I was in disbelief when I read that article. Although I could give many technical rebuttals to their argument (should we even have an auto industry?, what about the environment?, how will making crappier cars make them more competitive? won't China just beat us anyway?), it is the purely pathetic and hypocritical nature of the article. A supposedly pro-business magazine pleads for the government to rescue a chronically incompetent industry? Anybody who claims to be a capitalist should be absolutely embarrassed to write something like this. The author's bio page on Forbes.com, where he writes a weekly column about the 3-company American auto industry, showcases his obsession with the auto industry. Forbes readers laud the magazine for supposedly being superior to the other, less-sophisticated business magazines, but even the bourgeois BusinessWeek gets it right in their May 26, 2008 issue with the article, "GM's Challenge: Live Green or Die".

Their "old, white man bias" doesn't end there. Consider their philosophically tainted coverage of the internet. They had two front-page articles entitled "Hiding Behind the Net: Anonymity Lets Creeps, Criminals and Malicious Mobs Run Wild" and "Attack of the blogs: They destroy brands and wreck lives. Is there any way to fight back?" First of all, I can't think of a single instance where a blog actually "destroyed" a brand. And second, they didn't say "they can destroy" - they said "they destroy" - as if that is what blogs were created to do.

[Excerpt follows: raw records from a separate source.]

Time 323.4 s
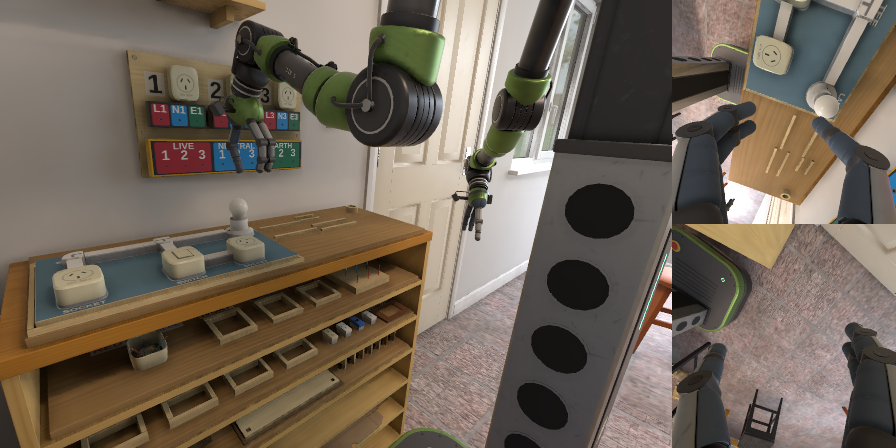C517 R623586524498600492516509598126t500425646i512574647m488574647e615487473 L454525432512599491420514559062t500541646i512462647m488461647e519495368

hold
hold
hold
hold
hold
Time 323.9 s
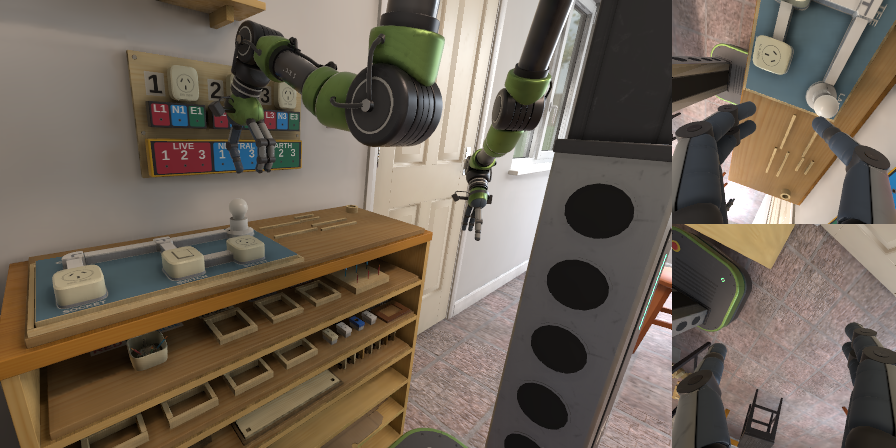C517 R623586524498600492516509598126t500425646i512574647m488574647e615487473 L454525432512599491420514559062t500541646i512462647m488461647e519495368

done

With the internet changing business so profoundly, do you want to read a magazine written by people who sound like they have never used email before?

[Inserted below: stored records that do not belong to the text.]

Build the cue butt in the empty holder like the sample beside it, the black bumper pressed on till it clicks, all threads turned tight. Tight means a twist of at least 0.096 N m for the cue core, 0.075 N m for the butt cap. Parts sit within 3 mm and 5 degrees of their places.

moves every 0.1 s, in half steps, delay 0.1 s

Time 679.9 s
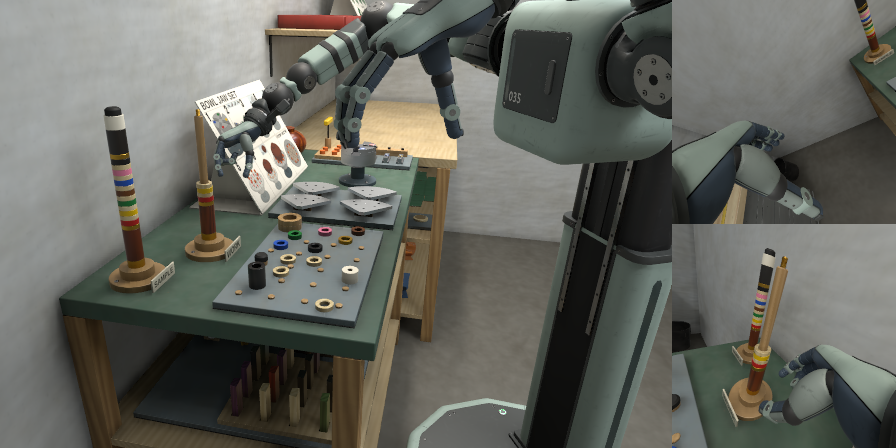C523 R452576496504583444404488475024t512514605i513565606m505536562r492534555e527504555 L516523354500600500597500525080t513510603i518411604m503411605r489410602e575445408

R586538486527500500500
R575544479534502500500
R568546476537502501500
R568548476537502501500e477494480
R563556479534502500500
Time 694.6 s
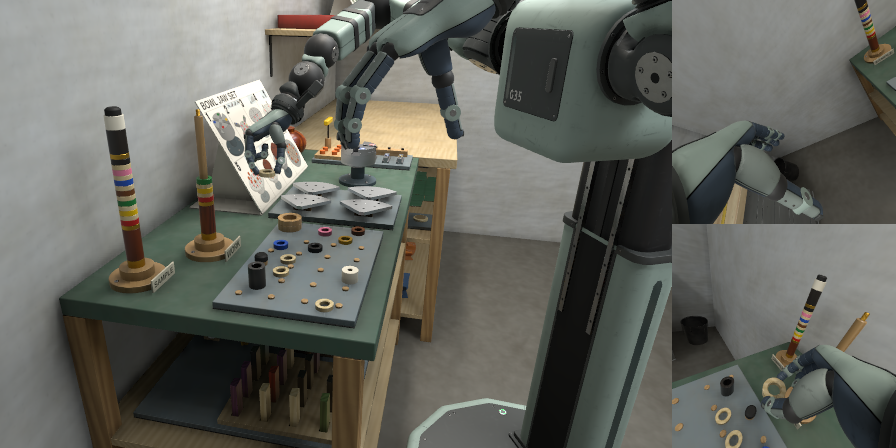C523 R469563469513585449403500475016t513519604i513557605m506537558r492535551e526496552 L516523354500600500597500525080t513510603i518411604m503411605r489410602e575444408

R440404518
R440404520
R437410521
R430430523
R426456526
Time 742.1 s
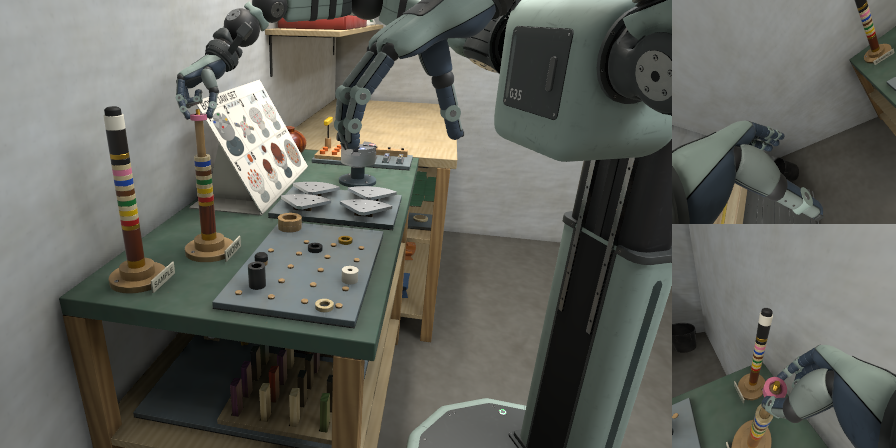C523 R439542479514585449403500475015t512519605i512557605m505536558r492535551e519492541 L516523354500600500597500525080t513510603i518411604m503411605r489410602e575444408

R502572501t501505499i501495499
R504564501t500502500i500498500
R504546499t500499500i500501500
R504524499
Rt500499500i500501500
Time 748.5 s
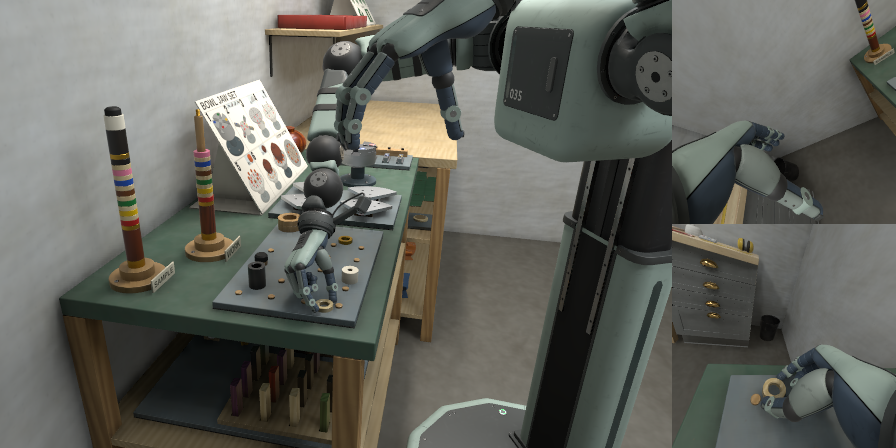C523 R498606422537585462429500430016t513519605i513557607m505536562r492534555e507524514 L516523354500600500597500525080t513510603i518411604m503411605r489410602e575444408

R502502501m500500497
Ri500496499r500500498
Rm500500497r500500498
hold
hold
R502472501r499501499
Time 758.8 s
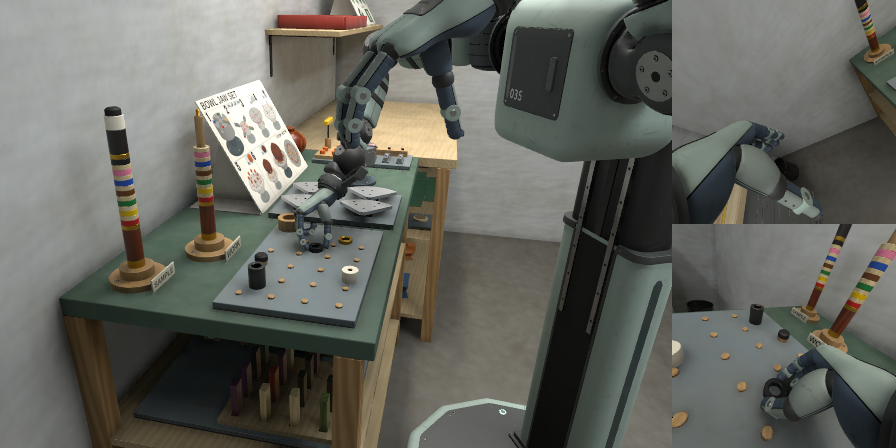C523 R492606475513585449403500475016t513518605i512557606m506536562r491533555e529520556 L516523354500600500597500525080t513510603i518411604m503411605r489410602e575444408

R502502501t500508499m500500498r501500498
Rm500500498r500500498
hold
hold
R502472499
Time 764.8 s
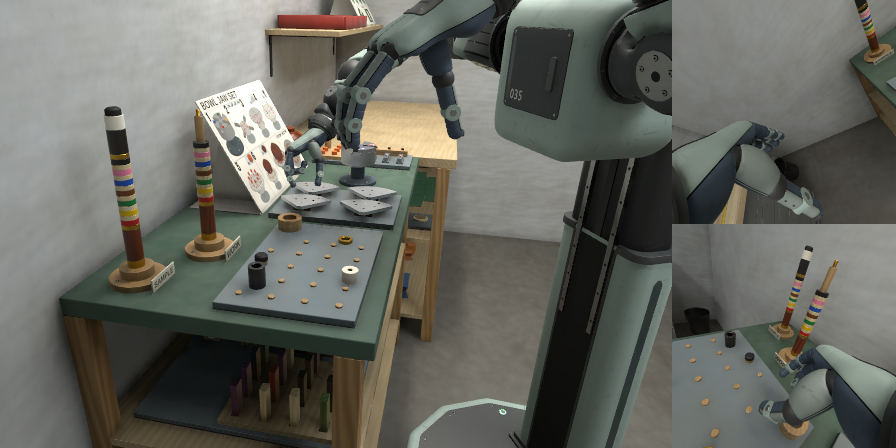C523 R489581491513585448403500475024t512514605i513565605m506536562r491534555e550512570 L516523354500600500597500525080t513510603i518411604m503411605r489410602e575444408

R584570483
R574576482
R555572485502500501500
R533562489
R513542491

Another big problem I have with the magazine is that many of the companies that are profiled are private companies. Although this means that there is probably more originality when it comes to the subject matter, it also means that you have less opportunity to directly profit from it.

Another major problem is that Forbes, similar to the now-defunct Conde Naste Portfolio, focuses too much on "power" rather than "business". After taking a look at the Forbes website in order to write this review, I see 2 particular articles which illustrate this principle perfectly ("Facebook Co-Founder Taps Into Skyrocketing $600M Net Worth, Buys The New Republic"...and..."Brioni Power-Dressing Suits"). The average business person is not going to benefit at all by reading an article about how one of the Facebook nouveau riche purchased a magazine publisher. But if there is one single move that is a marker of power of an individual, it is the purchase of a media company (buying a sports team is second). The article on "power suits" is a more superficial example. With 17 separate references to billionaires on their front home page alone, the Forbes website almost becomes a self-parody.

My Recommendation

Forbes is not a bad magazine to add to your research arsenal but you should know its role and limitations. Like all general business magazines, they have a few decent articles every month that give an insightful analysis on the businesses they profile. This allows you to stay educated on the fundamentals of companies and industries. But since there is little direct investing information, you still need to go and do some technical analysis and valuation.